Impacts of Synthetically Generated Data on Trackformer-based Multi-Object Tracking

Matthew Lee, Clayton A. Harper, William Flinchbaugh, Eric C. Larson, Mitchell A. Thornton

Published: 2023, Last Modified: 18 Jun 2024AIPR 2023EveryoneRevisionsBibTeXCC BY-SA 4.0

Abstract: As the scale of deep learning tasks continues to expand, the generation of sufficiently large datasets has become increasingly costly and time-consuming.
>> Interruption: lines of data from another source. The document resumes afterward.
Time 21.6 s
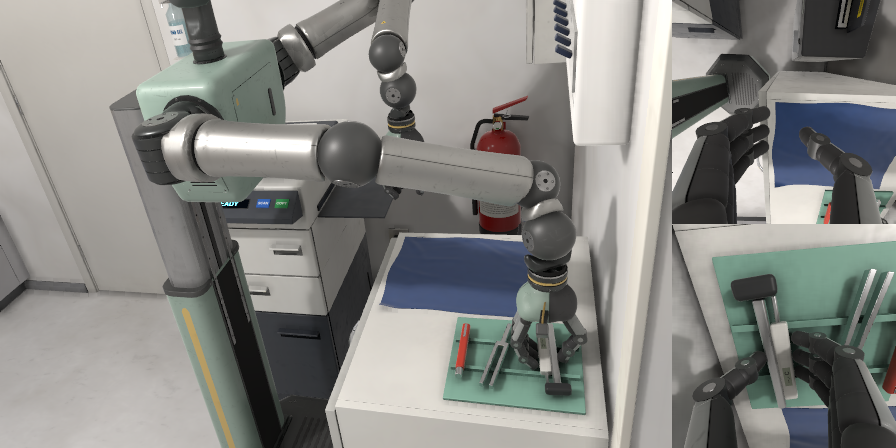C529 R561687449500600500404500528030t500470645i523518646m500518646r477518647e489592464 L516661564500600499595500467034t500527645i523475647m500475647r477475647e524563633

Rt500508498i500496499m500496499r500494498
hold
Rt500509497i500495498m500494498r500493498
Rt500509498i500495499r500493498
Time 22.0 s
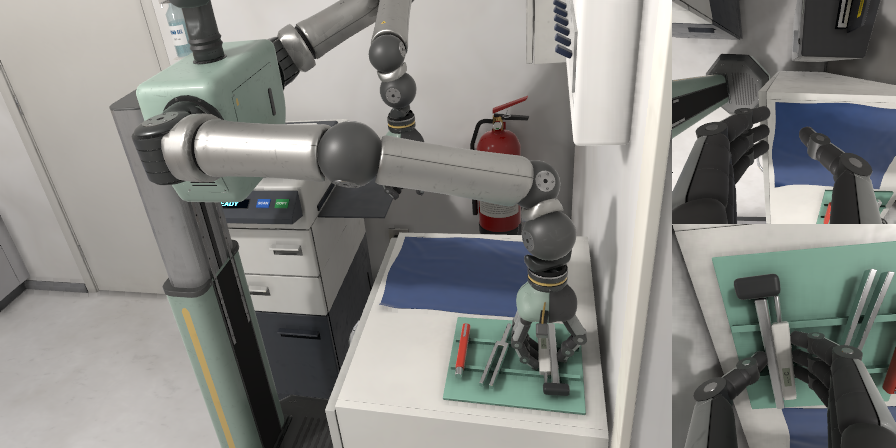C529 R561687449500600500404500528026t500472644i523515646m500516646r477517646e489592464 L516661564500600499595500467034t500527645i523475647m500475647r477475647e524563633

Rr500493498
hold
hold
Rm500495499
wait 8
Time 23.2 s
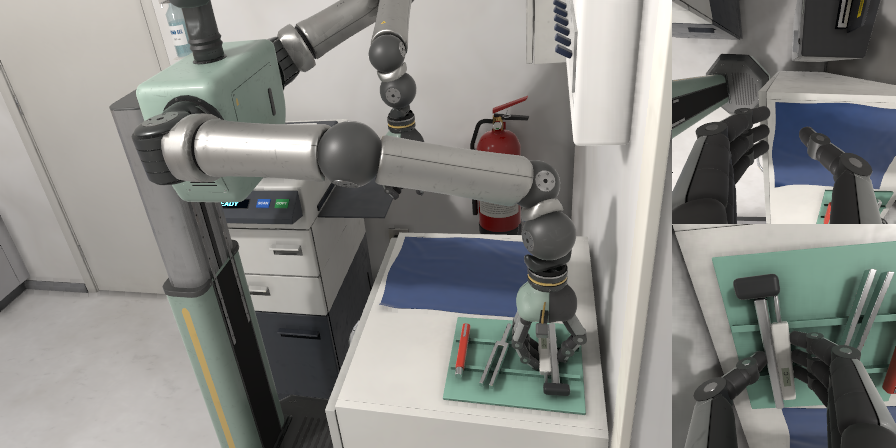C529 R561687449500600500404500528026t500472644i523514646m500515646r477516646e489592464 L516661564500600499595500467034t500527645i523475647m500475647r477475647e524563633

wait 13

In particular, resource demands for manual annotations for computer vision tasks such as multi-object tracking have contributed to the growing popularity of synthetic computer vision datasets created through simulation engines. Simulations facilitate the creation of automatically annotated datasets with complete control over environmental variables that are typically uncontrollable in real-world scenarios. Leveraging this control, we generate multi-object tracking datasets isolating specific environmental variables including subject scale, camera movement, and lighting changes. Our evaluation focuses on the TrackFormer architecture, an end-to-end, transformer-based solution designed for multi-object tracking. The resulting insights into how each environmental variable affects multi-object tracking performance can guide future architectural improvements. Furthermore, our data generation process can serve as a template for evaluating deep learning architectures in simulated environments.